You can only reference an anonymous class ONCE. If you do not instantiate it there, you cannot instantiate it since you do not have a name for it.
Hence I believe that anonymous classes can only be used in conjunction with a "new BaseClass()".
In your situation you would pass a BaseClass object to your method doing the work, and instantiate the anonymous object in the source code when you need the object to pass.
You can't access the Class object of an anonymous class without instatiating it. However, if you only need access to the class, you could define local classes within your method and refer to these using the ClassName.class literal syntax.

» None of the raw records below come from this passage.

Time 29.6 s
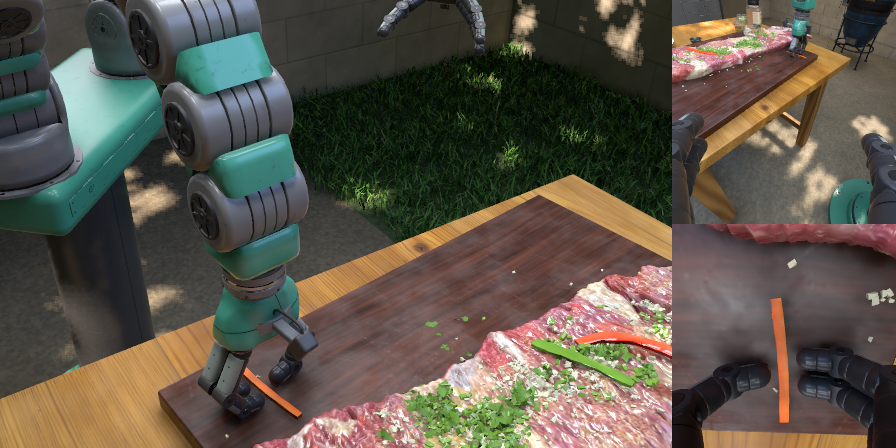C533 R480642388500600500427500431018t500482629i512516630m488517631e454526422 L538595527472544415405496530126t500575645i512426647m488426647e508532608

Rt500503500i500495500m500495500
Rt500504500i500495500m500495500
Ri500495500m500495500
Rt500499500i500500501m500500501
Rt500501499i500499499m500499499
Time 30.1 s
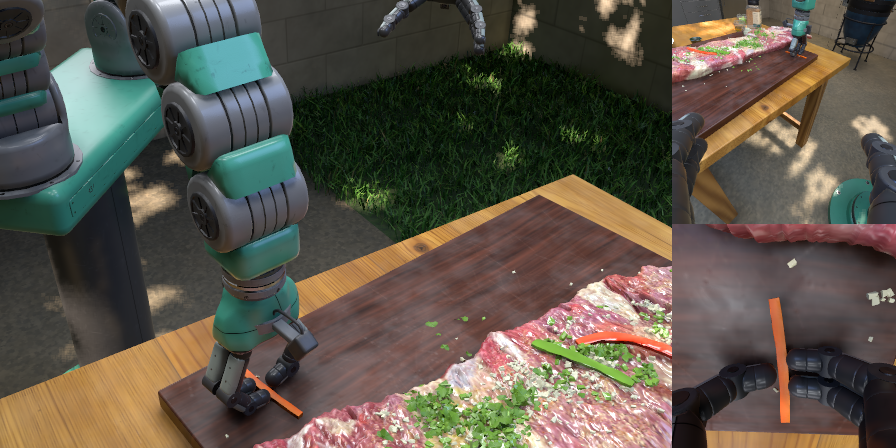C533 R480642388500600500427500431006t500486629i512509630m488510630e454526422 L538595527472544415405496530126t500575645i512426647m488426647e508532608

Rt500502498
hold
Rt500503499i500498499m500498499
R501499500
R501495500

You can assume the name of an anonymous class and call Class.forName("mypackage.MyBaseClass$1") to get a handle to an anonymous class. This will give you the first anonymous class defined in your MyBaseClass, so this is a rather fragile way to refer to a class.
I suspect whatever you are trying to do could be done a better way. What are you really trying to achieve? Perhaps we can suggest a way which doesn't require you to pass a Class this way.
You can access the class object of an anonymous class by calling .getClass() on it immediately after creation. But what good would that do?
I think the key is in this part of what you said:
I'm working with a library method that requires that I pass it Class
objects.
Why does it want you to pass it Class objects? What does this library do with the Class objects you pass it? Instantiate objects? But if so, what constructor does it use and how does it decide what arguments to pass? I don't know what library you are using or what it does, but I would guess that it always creates objects using the no-argument constructor. However, that will not work for anonymous classes anyway, since they have no public constructor (and in any case, to instantiate any non-static inner class, a reference to the outer instance must be provided, so there is no no-argument constructor).